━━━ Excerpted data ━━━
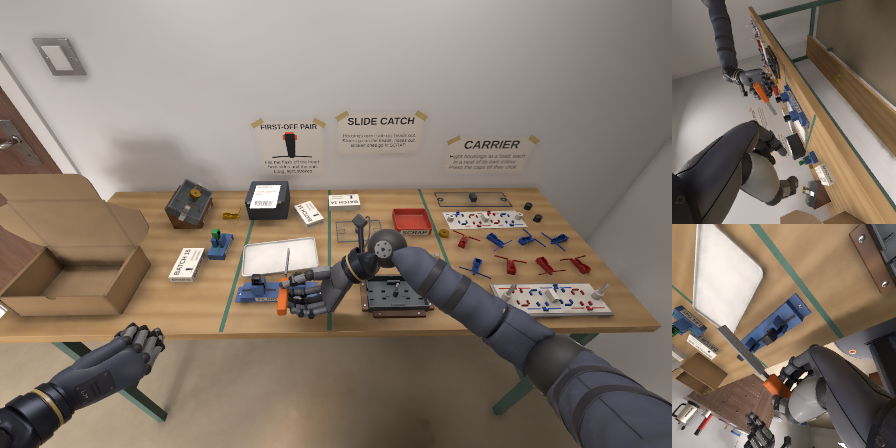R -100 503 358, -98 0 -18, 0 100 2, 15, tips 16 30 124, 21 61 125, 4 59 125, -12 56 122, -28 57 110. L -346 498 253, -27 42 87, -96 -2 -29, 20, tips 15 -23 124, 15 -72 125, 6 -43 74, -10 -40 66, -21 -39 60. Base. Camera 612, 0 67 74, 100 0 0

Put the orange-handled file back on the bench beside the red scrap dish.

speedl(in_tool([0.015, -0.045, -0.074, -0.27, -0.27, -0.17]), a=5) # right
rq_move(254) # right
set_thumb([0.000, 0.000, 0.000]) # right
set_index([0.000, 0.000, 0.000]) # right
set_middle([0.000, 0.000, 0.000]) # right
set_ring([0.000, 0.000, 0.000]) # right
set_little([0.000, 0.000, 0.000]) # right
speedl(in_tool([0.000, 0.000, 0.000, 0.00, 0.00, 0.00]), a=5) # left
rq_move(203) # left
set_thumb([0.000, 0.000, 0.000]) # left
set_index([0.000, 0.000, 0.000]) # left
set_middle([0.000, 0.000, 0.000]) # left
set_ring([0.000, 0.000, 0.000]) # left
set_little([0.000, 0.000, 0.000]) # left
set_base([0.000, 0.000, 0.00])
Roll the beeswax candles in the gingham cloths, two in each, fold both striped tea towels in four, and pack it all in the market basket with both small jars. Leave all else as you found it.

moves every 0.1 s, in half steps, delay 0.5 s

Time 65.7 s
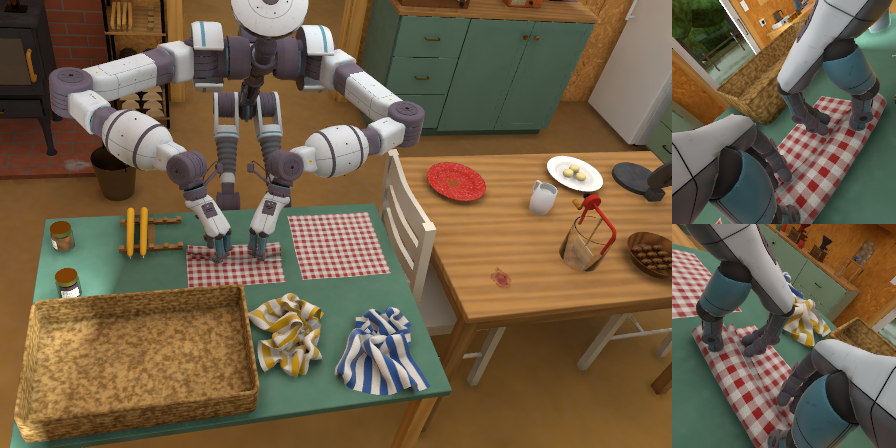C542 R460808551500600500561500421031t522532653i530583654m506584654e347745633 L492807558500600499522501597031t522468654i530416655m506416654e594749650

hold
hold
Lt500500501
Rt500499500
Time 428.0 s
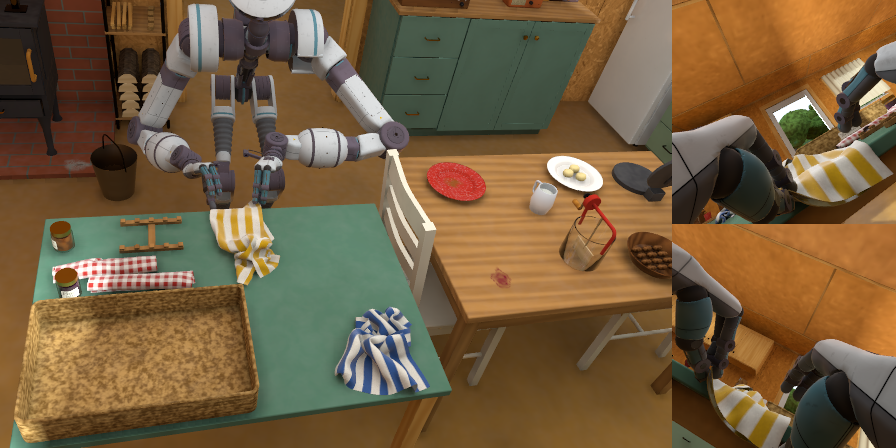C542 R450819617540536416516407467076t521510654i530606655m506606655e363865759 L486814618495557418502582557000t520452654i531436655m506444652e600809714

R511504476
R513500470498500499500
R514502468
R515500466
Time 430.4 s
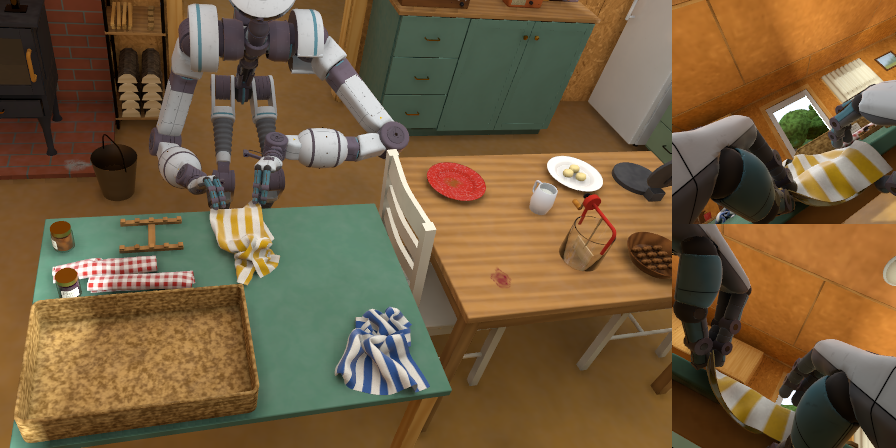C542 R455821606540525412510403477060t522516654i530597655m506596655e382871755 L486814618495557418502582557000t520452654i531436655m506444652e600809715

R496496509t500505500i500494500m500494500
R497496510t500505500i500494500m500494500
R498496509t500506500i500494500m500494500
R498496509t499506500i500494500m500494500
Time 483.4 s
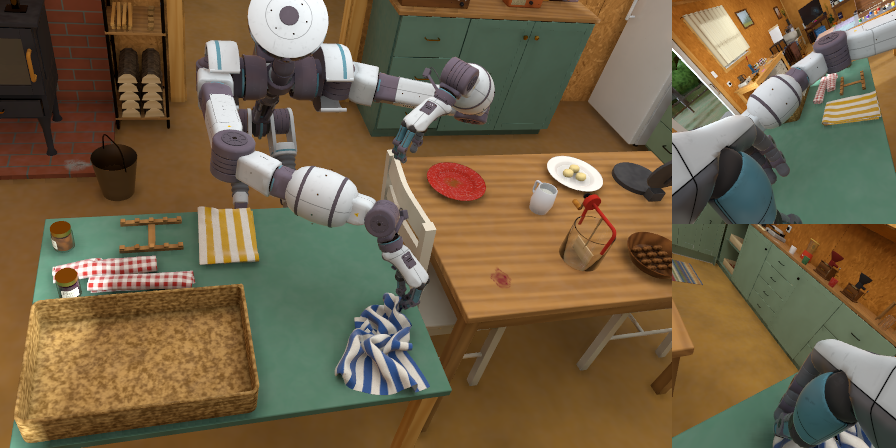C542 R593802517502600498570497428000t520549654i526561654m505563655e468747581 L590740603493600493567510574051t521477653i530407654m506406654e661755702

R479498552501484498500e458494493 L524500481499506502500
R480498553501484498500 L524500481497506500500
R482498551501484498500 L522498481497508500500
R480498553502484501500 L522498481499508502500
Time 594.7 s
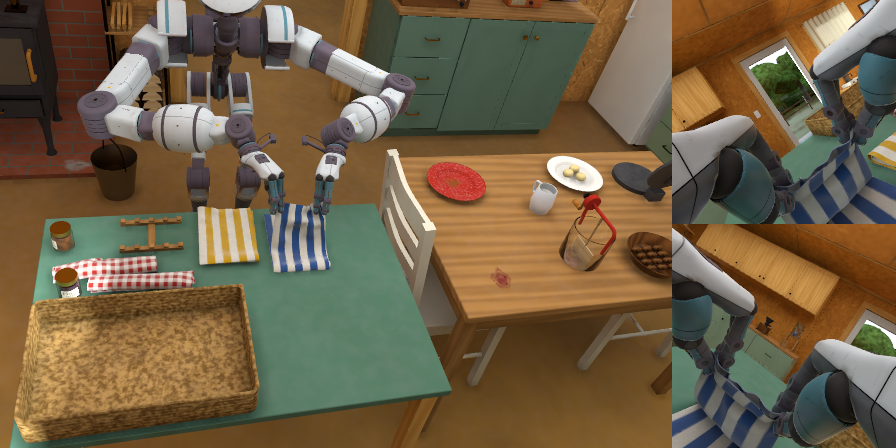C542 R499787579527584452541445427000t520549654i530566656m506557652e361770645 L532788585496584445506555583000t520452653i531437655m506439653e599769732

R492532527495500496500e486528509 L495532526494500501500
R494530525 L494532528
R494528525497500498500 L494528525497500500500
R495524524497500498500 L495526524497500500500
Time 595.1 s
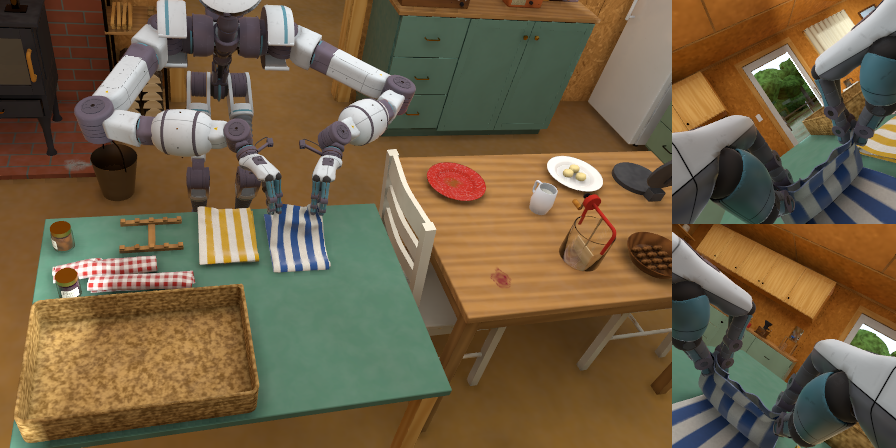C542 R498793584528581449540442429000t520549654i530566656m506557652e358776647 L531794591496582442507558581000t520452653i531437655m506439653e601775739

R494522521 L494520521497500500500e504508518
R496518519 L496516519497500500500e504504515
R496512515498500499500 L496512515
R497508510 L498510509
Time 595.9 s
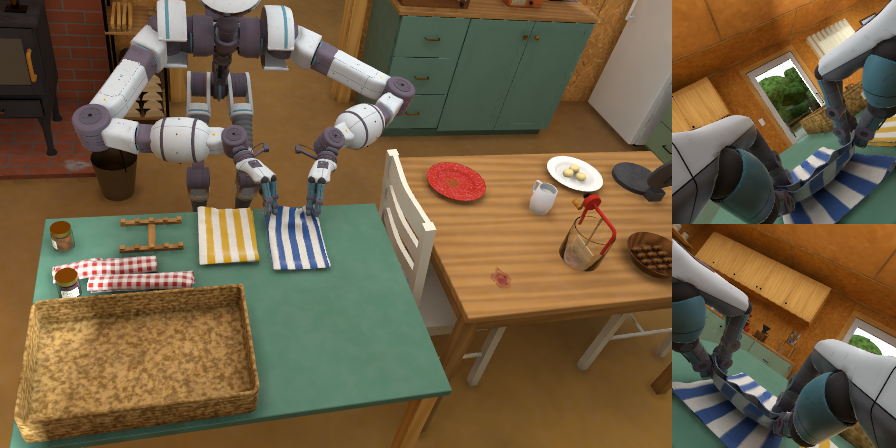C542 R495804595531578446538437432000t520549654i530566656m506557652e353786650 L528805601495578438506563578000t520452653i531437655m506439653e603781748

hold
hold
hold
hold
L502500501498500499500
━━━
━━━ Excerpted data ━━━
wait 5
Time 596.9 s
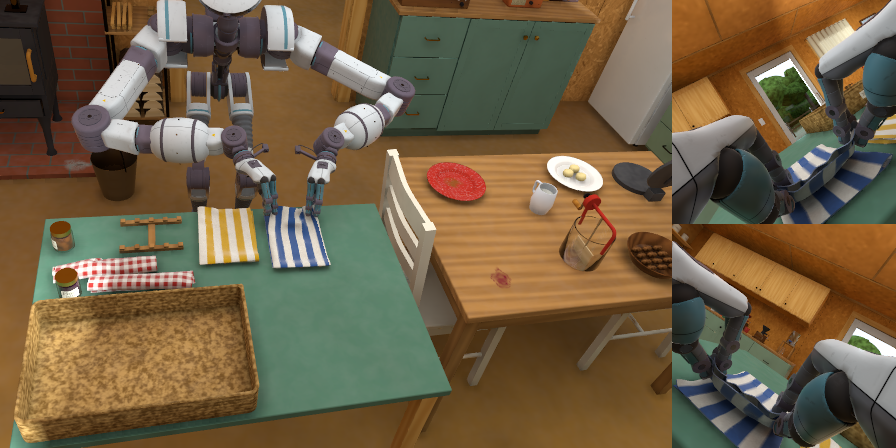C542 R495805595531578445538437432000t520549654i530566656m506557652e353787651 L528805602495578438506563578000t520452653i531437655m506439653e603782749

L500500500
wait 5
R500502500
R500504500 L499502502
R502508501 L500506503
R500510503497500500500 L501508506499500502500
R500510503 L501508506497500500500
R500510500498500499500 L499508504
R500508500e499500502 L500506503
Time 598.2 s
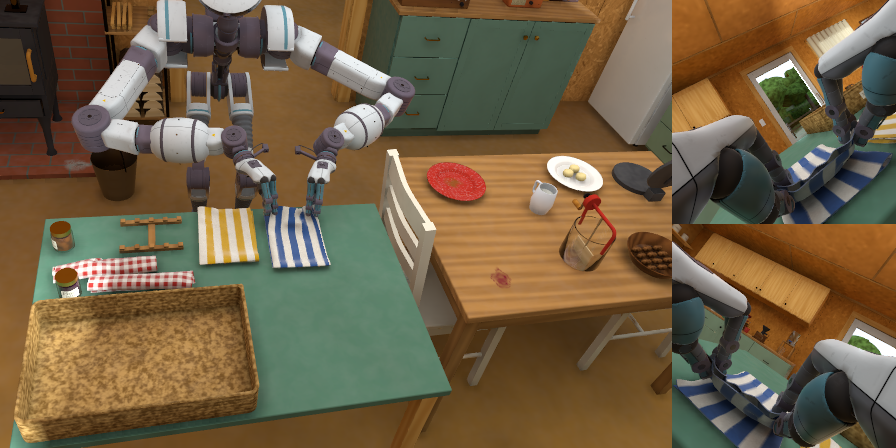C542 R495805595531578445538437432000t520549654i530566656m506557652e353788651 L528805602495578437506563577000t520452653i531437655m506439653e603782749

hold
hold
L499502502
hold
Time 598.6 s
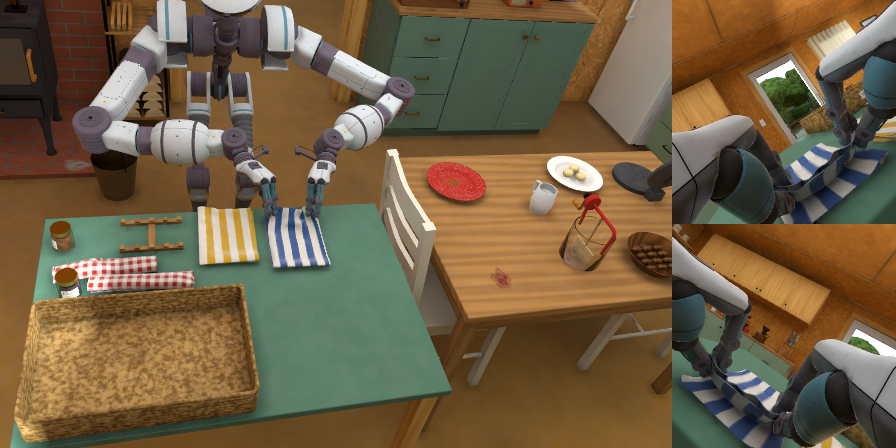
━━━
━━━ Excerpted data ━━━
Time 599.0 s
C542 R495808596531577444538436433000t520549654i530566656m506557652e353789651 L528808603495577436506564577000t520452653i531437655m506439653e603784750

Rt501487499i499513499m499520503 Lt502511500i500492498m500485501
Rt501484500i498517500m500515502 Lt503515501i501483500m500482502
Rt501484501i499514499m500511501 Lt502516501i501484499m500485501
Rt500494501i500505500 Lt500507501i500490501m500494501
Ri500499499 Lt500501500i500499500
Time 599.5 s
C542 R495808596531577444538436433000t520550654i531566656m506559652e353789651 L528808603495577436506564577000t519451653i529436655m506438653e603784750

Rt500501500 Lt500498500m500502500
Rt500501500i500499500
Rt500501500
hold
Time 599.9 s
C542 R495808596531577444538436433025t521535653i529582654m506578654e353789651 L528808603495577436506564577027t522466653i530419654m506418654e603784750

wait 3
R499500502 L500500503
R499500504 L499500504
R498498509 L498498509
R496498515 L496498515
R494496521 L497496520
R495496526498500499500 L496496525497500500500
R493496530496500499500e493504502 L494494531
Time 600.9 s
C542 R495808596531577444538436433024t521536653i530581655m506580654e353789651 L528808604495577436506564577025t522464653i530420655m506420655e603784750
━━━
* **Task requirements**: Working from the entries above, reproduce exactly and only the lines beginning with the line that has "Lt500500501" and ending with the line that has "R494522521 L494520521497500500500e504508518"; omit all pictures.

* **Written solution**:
Lt500500501
Rt500499500
Time 428.0 s
C542 R450819617540536416516407467076t521510654i530606655m506606655e363865759 L486814618495557418502582557000t520452654i531436655m506444652e600809714

R511504476
R513500470498500499500
R514502468
R515500466
Time 430.4 s
C542 R455821606540525412510403477060t522516654i530597655m506596655e382871755 L486814618495557418502582557000t520452654i531436655m506444652e600809715

R496496509t500505500i500494500m500494500
R497496510t500505500i500494500m500494500
R498496509t500506500i500494500m500494500
R498496509t499506500i500494500m500494500
Time 483.4 s
C542 R593802517502600498570497428000t520549654i526561654m505563655e468747581 L590740603493600493567510574051t521477653i530407654m506406654e661755702

R479498552501484498500e458494493 L524500481499506502500
R480498553501484498500 L524500481497506500500
R482498551501484498500 L522498481497508500500
R480498553502484501500 L522498481499508502500
Time 594.7 s
C542 R499787579527584452541445427000t520549654i530566656m506557652e361770645 L532788585496584445506555583000t520452653i531437655m506439653e599769732

R492532527495500496500e486528509 L495532526494500501500
R494530525 L494532528
R494528525497500498500 L494528525497500500500
R495524524497500498500 L495526524497500500500
Time 595.1 s
C542 R498793584528581449540442429000t520549654i530566656m506557652e358776647 L531794591496582442507558581000t520452653i531437655m506439653e601775739

R494522521 L494520521497500500500e504508518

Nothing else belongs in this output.